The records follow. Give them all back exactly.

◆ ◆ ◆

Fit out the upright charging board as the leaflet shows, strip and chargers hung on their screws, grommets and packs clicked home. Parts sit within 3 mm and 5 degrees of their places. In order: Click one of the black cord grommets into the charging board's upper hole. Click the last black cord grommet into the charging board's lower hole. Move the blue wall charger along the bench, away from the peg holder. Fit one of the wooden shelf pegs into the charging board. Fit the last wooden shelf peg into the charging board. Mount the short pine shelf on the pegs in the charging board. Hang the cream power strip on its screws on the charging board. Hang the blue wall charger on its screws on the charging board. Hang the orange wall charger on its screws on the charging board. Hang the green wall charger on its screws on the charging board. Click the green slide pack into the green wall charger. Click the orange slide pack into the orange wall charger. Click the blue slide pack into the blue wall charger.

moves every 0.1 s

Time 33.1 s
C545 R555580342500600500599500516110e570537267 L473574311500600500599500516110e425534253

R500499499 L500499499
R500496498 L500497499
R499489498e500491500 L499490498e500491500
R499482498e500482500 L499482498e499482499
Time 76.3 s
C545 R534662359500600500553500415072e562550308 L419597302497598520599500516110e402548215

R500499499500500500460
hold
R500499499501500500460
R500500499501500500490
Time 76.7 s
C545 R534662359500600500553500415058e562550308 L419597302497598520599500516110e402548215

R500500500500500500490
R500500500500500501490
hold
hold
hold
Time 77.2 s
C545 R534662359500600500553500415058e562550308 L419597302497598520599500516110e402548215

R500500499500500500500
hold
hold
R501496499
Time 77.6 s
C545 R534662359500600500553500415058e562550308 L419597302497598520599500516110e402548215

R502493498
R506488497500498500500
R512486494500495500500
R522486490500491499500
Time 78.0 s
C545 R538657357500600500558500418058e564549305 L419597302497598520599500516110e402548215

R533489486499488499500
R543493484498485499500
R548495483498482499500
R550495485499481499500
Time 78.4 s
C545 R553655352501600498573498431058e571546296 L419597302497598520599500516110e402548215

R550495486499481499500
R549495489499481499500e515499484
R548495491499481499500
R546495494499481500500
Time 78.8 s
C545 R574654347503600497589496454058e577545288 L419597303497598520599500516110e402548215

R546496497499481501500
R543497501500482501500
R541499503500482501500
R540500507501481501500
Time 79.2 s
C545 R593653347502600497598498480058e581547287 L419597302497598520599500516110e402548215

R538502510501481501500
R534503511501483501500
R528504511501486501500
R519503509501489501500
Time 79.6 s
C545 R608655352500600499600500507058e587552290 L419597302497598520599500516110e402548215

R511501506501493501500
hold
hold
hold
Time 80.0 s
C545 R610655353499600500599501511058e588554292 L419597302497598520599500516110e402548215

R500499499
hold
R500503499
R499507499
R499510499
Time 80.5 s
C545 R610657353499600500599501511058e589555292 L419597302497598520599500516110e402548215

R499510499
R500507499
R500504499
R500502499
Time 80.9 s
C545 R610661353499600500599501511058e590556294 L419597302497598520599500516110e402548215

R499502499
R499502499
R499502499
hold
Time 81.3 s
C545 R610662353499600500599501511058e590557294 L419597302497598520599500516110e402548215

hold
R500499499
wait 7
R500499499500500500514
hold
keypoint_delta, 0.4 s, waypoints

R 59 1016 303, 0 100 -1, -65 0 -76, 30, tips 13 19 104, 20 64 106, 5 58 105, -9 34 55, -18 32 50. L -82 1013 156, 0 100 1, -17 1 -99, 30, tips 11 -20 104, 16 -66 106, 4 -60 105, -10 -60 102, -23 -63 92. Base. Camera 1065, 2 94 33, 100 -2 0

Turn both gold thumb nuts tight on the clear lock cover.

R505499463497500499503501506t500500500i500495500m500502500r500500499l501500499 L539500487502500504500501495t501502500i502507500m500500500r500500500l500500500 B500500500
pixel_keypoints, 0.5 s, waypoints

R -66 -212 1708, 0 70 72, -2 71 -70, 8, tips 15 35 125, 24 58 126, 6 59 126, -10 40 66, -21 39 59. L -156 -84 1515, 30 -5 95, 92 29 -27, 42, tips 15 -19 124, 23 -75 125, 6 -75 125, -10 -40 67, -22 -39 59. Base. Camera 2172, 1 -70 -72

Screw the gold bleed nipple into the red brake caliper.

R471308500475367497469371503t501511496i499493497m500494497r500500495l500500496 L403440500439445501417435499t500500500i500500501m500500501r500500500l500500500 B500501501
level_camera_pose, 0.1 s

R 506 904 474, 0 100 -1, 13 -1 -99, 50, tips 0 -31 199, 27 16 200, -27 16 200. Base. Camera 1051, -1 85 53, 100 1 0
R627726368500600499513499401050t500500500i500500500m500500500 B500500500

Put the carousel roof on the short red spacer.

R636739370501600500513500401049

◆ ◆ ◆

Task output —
Fit out the upright charging board as the leaflet shows, strip and chargers hung on their screws, grommets and packs clicked home. Parts sit within 3 mm and 5 degrees of their places. In order: Click one of the black cord grommets into the charging board's upper hole. Click the last black cord grommet into the charging board's lower hole. Move the blue wall charger along the bench, away from the peg holder. Fit one of the wooden shelf pegs into the charging board. Fit the last wooden shelf peg into the charging board. Mount the short pine shelf on the pegs in the charging board. Hang the cream power strip on its screws on the charging board. Hang the blue wall charger on its screws on the charging board. Hang the orange wall charger on its screws on the charging board. Hang the green wall charger on its screws on the charging board. Click the green slide pack into the green wall charger. Click the orange slide pack into the orange wall charger. Click the blue slide pack into the blue wall charger.

moves every 0.1 s

Time 33.1 s
C545 R555580342500600500599500516110e570537267 L473574311500600500599500516110e425534253

R500499499 L500499499
R500496498 L500497499
R499489498e500491500 L499490498e500491500
R499482498e500482500 L499482498e499482499
Time 76.3 s
C545 R534662359500600500553500415072e562550308 L419597302497598520599500516110e402548215

R500499499500500500460
hold
R500499499501500500460
R500500499501500500490
Time 76.7 s
C545 R534662359500600500553500415058e562550308 L419597302497598520599500516110e402548215

R500500500500500500490
R500500500500500501490
hold
hold
hold
Time 77.2 s
C545 R534662359500600500553500415058e562550308 L419597302497598520599500516110e402548215

R500500499500500500500
hold
hold
R501496499
Time 77.6 s
C545 R534662359500600500553500415058e562550308 L419597302497598520599500516110e402548215

R502493498
R506488497500498500500
R512486494500495500500
R522486490500491499500
Time 78.0 s
C545 R538657357500600500558500418058e564549305 L419597302497598520599500516110e402548215

R533489486499488499500
R543493484498485499500
R548495483498482499500
R550495485499481499500
Time 78.4 s
C545 R553655352501600498573498431058e571546296 L419597302497598520599500516110e402548215

R550495486499481499500
R549495489499481499500e515499484
R548495491499481499500
R546495494499481500500
Time 78.8 s
C545 R574654347503600497589496454058e577545288 L419597303497598520599500516110e402548215

R546496497499481501500
R543497501500482501500
R541499503500482501500
R540500507501481501500
Time 79.2 s
C545 R593653347502600497598498480058e581547287 L419597302497598520599500516110e402548215

R538502510501481501500
R534503511501483501500
R528504511501486501500
R519503509501489501500
Time 79.6 s
C545 R608655352500600499600500507058e587552290 L419597302497598520599500516110e402548215

R511501506501493501500
hold
hold
hold
Time 80.0 s
C545 R610655353499600500599501511058e588554292 L419597302497598520599500516110e402548215

R500499499
hold
R500503499
R499507499
R499510499
Time 80.5 s
C545 R610657353499600500599501511058e589555292 L419597302497598520599500516110e402548215

R499510499
R500507499
R500504499
R500502499
Time 80.9 s
C545 R610661353499600500599501511058e590556294 L419597302497598520599500516110e402548215

R499502499
R499502499
R499502499
hold
Time 81.3 s
C545 R610662353499600500599501511058e590557294 L419597302497598520599500516110e402548215

hold
R500499499
wait 7
R500499499500500500514
hold
keypoint_delta, 0.4 s, waypoints

R 59 1016 303, 0 100 -1, -65 0 -76, 30, tips 13 19 104, 20 64 106, 5 58 105, -9 34 55, -18 32 50. L -82 1013 156, 0 100 1, -17 1 -99, 30, tips 11 -20 104, 16 -66 106, 4 -60 105, -10 -60 102, -23 -63 92. Base. Camera 1065, 2 94 33, 100 -2 0

Turn both gold thumb nuts tight on the clear lock cover.

R505499463497500499503501506t500500500i500495500m500502500r500500499l501500499 L539500487502500504500501495t501502500i502507500m500500500r500500500l500500500 B500500500
pixel_keypoints, 0.5 s, waypoints

R -66 -212 1708, 0 70 72, -2 71 -70, 8, tips 15 35 125, 24 58 126, 6 59 126, -10 40 66, -21 39 59. L -156 -84 1515, 30 -5 95, 92 29 -27, 42, tips 15 -19 124, 23 -75 125, 6 -75 125, -10 -40 67, -22 -39 59. Base. Camera 2172, 1 -70 -72

Screw the gold bleed nipple into the red brake caliper.

R471308500475367497469371503t501511496i499493497m500494497r500500495l500500496 L403440500439445501417435499t500500500i500500501m500500501r500500500l500500500 B500501501
level_camera_pose, 0.1 s

R 506 904 474, 0 100 -1, 13 -1 -99, 50, tips 0 -31 199, 27 16 200, -27 16 200. Base. Camera 1051, -1 85 53, 100 1 0
R627726368500600499513499401050t500500500i500500500m500500500 B500500500

Put the carousel roof on the short red spacer.

R636739370501600500513500401049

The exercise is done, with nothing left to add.